Plan: | Buitengebied, Bremmelerstraat 16 |
---|---|
Status: | vastgesteld |
Plantype: | wijzigingsplan |
IMRO-idn: | NL.IMRO.1773.BP2013001041-0301 |
De Wet geurhinder en veehouderij (Wgv) schrijft voor op welke wijze een bevoegd gezag de geurhinder vanwege dierenverblijven moet beoordelen indien een veehouderij een milieuvergunning aanvraagt. Indirect geeft de Wgv ook consequenties voor de totstandkoming van geurgevoelige objecten en dus voor de ruimtelijke ordening, dit wordt wel de 'omgekeerde werking' genoemd. De reden hiervoor is duidelijk: een geurnorm is bedoeld om mensen te beschermen tegen overmatige geurhinder, omgekeerd moet een bevoegd gezag dan ook niet toestaan dat mensen zichzelf blootstellen aan die overmatige hinder.

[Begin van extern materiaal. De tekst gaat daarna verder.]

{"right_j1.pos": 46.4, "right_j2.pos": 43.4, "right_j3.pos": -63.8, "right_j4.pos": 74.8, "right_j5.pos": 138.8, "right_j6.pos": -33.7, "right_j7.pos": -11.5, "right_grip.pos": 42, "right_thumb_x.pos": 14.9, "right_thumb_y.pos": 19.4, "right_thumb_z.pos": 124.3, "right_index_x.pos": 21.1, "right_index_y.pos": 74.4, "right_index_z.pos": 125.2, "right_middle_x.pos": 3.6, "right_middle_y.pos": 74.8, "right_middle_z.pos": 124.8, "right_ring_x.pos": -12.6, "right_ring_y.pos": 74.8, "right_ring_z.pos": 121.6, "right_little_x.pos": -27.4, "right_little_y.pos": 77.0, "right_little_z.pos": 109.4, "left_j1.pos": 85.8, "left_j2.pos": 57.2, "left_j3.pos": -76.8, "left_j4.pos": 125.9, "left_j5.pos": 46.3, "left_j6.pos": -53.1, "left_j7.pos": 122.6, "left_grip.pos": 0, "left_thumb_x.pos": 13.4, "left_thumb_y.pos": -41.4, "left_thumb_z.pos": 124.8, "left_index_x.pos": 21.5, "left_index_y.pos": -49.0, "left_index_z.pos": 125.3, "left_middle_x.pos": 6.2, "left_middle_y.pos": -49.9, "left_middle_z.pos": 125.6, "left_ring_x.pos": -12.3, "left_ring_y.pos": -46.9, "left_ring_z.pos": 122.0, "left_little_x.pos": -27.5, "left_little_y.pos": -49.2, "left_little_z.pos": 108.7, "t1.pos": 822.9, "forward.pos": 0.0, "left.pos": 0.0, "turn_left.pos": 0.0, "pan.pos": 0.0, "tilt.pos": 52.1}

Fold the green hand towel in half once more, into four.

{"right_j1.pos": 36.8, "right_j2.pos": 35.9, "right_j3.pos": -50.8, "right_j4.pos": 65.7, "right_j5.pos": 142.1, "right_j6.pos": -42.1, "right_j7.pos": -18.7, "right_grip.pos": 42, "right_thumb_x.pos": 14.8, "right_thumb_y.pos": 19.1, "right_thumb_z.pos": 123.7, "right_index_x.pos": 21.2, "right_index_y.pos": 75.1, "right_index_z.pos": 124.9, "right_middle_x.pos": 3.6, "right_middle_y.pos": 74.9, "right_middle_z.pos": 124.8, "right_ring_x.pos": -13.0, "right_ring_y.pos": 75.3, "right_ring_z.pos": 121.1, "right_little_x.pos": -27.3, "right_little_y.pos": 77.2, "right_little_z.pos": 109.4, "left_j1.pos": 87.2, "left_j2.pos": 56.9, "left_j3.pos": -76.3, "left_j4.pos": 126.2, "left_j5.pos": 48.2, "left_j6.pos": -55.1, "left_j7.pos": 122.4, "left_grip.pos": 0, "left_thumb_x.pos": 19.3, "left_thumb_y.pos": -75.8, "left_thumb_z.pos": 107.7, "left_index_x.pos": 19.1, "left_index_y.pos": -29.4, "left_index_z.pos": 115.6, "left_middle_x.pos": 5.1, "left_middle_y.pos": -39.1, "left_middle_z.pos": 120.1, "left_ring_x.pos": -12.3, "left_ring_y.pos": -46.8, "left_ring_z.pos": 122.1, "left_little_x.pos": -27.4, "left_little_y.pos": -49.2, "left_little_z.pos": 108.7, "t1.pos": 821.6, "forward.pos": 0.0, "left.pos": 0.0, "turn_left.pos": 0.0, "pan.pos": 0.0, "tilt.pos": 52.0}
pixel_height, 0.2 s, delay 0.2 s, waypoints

De ruimtelijke plannen waarvoor de omgekeerde werking moet worden beoordeeld, zijn met name bestemmingsplannen waarin locaties voor woningbouw, zoals een woonwijk of een ruimte-voor-ruimte-woning, of recreatie en toerisme worden vastgelegd. Bij de besluitvorming hieromtrent moet opnieuw de milieutoets op de omgekeerde werking worden uitgevoerd, er wordt immers opnieuw bestemd.
Voor nieuwe woningen dient indien gelegen in het buitengebied ten opzichte van bestaande agrarische bedrijven een afstand van 50 meter aangehouden te worden.
In de omgeving van de Bremmelerstraat 16 zijn meerdere veehouderijen gelegen.
Voor melkrundvee is geen geuremissiefactor vastgesteld. Het geurgevoelige object is gelegen in het buitengebied en daarom geldt een minimaal aan te houden afstand van 50 meter. Aan deze afstand wordt ruimschoots voldaan.
Naast de voorgrondbelasting (geurcirkels) dient ook de achtergrondbelasting worden bekeken. Het betreft de totale geurbelasting ter plaatse van een geurgevoelig object. Met name intensieve veehouderijen dragen bij aan de achtergrondbelasting. Aangezien de afstanden van intensieve veehouderijen tot het plangebied dusdanig groot zijn en het hier een buitengebied betreft, waarin voor de achtergrondbelasting een (aanzienlijk) hogere waarde acceptabel wordt geacht dan voor een dorpskern, kan naar redelijkheid worden gesteld dat het ter hoogte van het plangebied een aanvaardbaar woon- en leefklimaat betreft. In het kader van het bestemmingsplan Buitengebied is geconcludeerd dat het achtergrondnivo goed tot zeer goed is.